3. Popup builders without focus return on close. Lead-capture popups, exit-intent popups, marketing modals built with popup-builder plugins. The pattern is the same as the cookie banner: focus enters the modal, the close button is reachable, but on close focus does not return to the element that triggered the popup. Screen reader users land in a random part of the document.
4. Product gallery plugins with images missing accessible names. WooCommerce gallery, lightbox plugins, product variation swatches. The visual designer specifies the image but the accessible name is left empty or set to a filename. Decorative images can be empty (alt=""); informative images must carry a meaningful accessible name. Variation swatches presented as colour squares without text need an accessible name (aria-label) for the swatch, not just for the visible label.
These four patterns close the gap between “the site looks accessible in the browser” and “the site survives an audit by the federal-state market surveillance authority”. The audit checklist runs against WCAG 2.2 AA for the conformance backbone of EAA Annex I.
What a BFSG-ready WordPress shop looks like
The agency-side checklist that ships with BFSG-ready WooCommerce engagements:
- Accessibility statement page, in German, accessible from every footer, listing the WCAG 2.2 conformance level, known limitations, contact for accessibility issues.
- Theme audited at WCAG 2.2 AA. Heading hierarchy, landmark regions, sufficient colour contrast, keyboard focus indicators on every interactive element, skip-to-content link.
- Forms with labels, error messaging, success messaging. Each input has a visible label and an accessible name. Errors are announced to screen readers. Success messages are visible and read by assistive tech.
- Plugin audit, with the four patterns above as primary checks. Cookie banner, slider, popup, gallery. Plus product variation swatches. Plus checkout flow.
- Document upload accessibility. PDFs in product downloads need to be accessible PDFs (tagged structure, alt text on images, reading order). Inaccessible PDFs are a recurring audit finding.
- Video accessibility. Captions on every product video. Audio descriptions for content that conveys information visually only.

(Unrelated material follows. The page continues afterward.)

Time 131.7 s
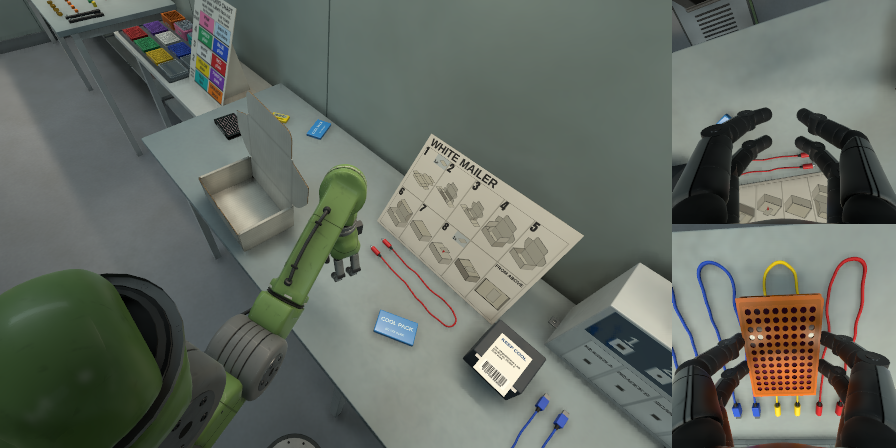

- Tested with at least two assistive technologies. Screen reader (NVDA on Windows, VoiceOver on macOS), keyboard-only navigation, high-contrast mode.

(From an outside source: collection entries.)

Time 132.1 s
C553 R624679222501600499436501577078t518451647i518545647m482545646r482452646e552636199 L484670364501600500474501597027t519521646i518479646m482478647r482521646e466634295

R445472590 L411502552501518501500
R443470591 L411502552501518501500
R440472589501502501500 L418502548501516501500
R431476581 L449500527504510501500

Pricing for an accessibility-engineering engagement is individual; the audit and remediation hours depend on the theme, the active plugin set, and the number of templated page types.
Where the BFSG meets NIS2 and DORA
Procurement teams in regulated sectors (banking, insurance, health) increasingly bundle three filters into a single supplier review:
- BFSG / EAA accessibility conformance.
- NIS2 Article 21 risk management evidence.
- DORA Article 28 third-party clauses (for financial entities).
A WordPress shop operator outside the regulated sectors only deals with BFSG. A WordPress shop operator that also processes payments, holds insurance partnerships or supplies regulated industries deals with all three. The supplier security pack I ship in those engagements addresses each filter with its own short document, cross-referenced.